AI Research Engineer

Tether.to
Summary
Join Tether's AI model team and drive innovation in architecture development for cutting-edge models of various scales. You will enhance intelligence, improve efficiency, and introduce new capabilities to advance the field. Leveraging your deep expertise in LLM architectures and pre-training optimization, you will explore and implement novel techniques and algorithms. Your mission is to push the limits of AI performance through data curation, strengthening baselines, and resolving pre-training bottlenecks.

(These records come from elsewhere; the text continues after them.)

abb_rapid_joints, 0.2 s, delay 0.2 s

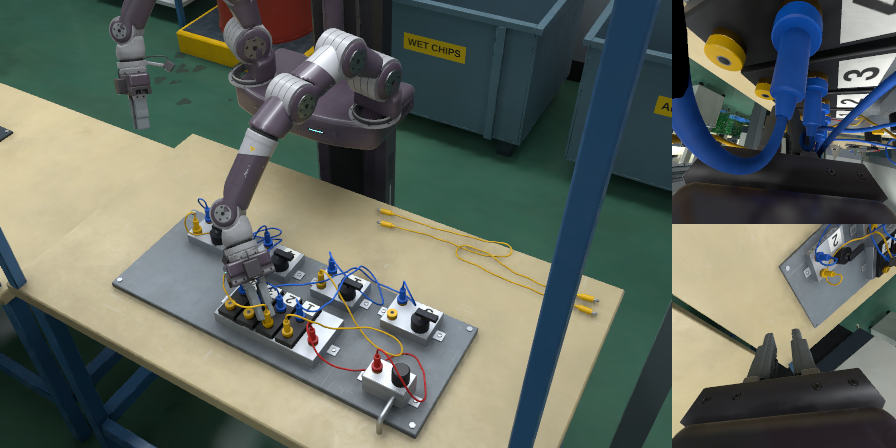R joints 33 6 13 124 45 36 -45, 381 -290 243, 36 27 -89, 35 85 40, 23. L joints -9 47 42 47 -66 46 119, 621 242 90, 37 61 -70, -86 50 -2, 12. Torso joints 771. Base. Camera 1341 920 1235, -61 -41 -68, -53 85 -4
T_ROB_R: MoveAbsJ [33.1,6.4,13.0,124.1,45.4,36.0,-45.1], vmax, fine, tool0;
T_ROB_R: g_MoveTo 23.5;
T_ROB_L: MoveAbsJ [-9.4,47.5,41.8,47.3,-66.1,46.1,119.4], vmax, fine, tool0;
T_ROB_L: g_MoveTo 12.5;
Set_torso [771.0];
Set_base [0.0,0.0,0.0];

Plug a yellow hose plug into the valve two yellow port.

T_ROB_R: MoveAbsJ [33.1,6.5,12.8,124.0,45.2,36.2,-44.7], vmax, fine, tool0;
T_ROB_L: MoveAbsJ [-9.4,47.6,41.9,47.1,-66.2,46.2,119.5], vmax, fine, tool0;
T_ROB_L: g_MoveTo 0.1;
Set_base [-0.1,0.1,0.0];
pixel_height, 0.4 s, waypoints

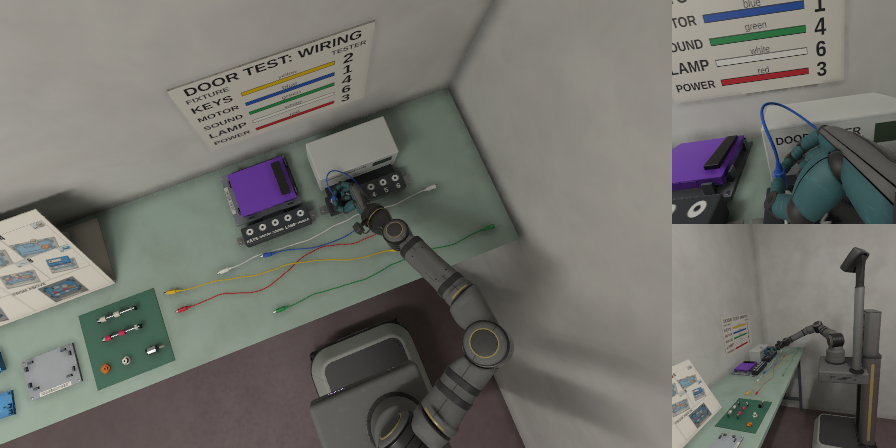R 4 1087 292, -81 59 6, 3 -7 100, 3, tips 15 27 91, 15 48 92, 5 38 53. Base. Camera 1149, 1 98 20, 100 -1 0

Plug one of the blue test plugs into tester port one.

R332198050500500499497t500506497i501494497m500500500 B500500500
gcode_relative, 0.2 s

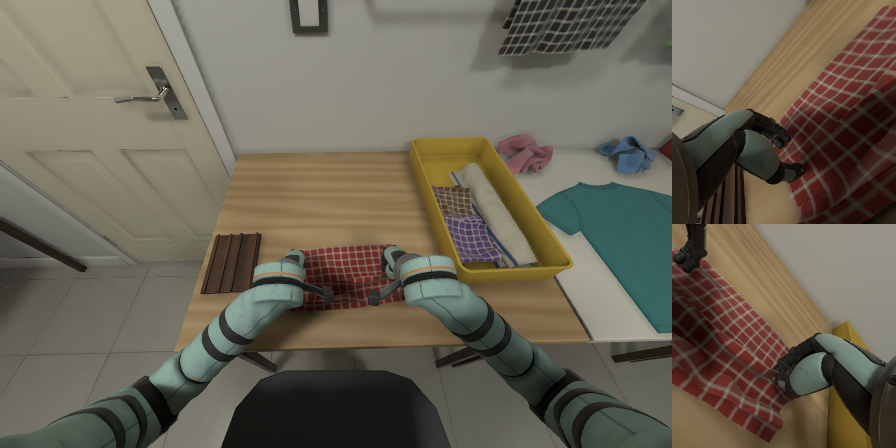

Tether offers a global, remote work environment where you can collaborate with bright minds and make a mark in the fintech space. The company is a leader in the industry, known for its innovative products and commitment to transparency.
Requirements
- A degree in Computer Science or related field
- Ideally PhD in NLP, Machine Learning, or a related field, complemented by a solid track record in AI R&D (with good publications in A* conferences)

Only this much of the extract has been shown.